SIGSEGV on 3.6.3 and 3.6.4 Community Edition


#1

Aerospike is crashing with SIGSEGV when executing a stream UDF:

Dec 07 2015 13:20:33 GMT: INFO (drv_ssd): (drv_ssd.c::2088) device /opt/aerospike/data/ccr-aws-prod.dat: used 44900782592, contig-free 161778M (161778 wblocks), swb-free 0, w-q 0 w-tot 0 (0.0/s), defrag-q 0 defrag-tot 0 (0.0/s) defrag-w-tot 0 (0.0/s)
Dec 07 2015 13:20:39 GMT: INFO (scan): (scan.c::944) starting aggregation scan job 4881460079378992570 {ccr-aws-prod:productGroupLevel} priority 2
Dec 07 2015 13:20:39 GMT: WARNING (as): (signal.c::161) SIGSEGV received, aborting Aerospike Community Edition build 3.6.4 os el6

This happens no matter we run this aggregation from aql, Java or C# client.

The problem occurs on Amazon AWS with your image https://aws.amazon.com/marketplace/pp/B00LW9382A/ Manually upgrading to 3.6.4 did not resolve the issue.

The same UDF running on a local server with the same data runs just fine.

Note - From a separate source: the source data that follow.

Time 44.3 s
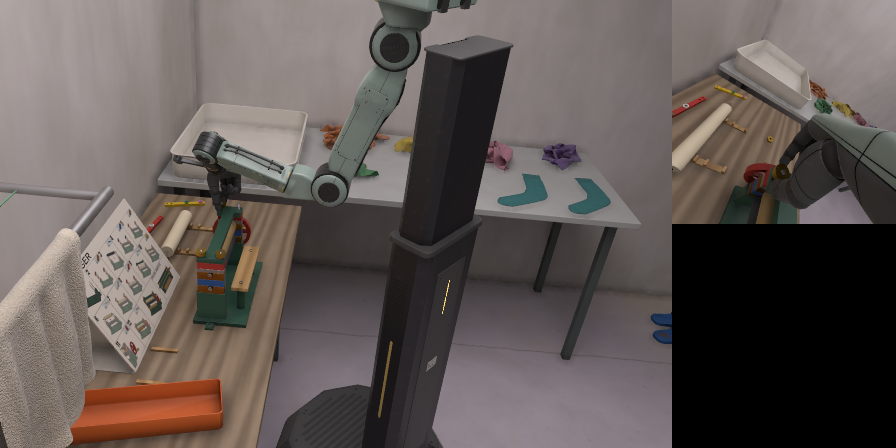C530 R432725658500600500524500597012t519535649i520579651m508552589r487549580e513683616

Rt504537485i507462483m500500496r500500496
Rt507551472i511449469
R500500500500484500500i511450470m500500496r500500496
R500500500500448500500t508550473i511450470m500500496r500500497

Would be great if you could point me to some steps to isolate the source of the issue.

TIA


#2

While browsing through other SIGSEGV issues in the forum, I came across the suggestion to disable UDF cache.

After disabling UDF cache, we did not meet this problem again, so obviously the cache corruption issue is still not resolved with version 3.6.4


#3

Running Aerospike in gdb can provide some input. One immediate thought is difference in stack size between the platforms.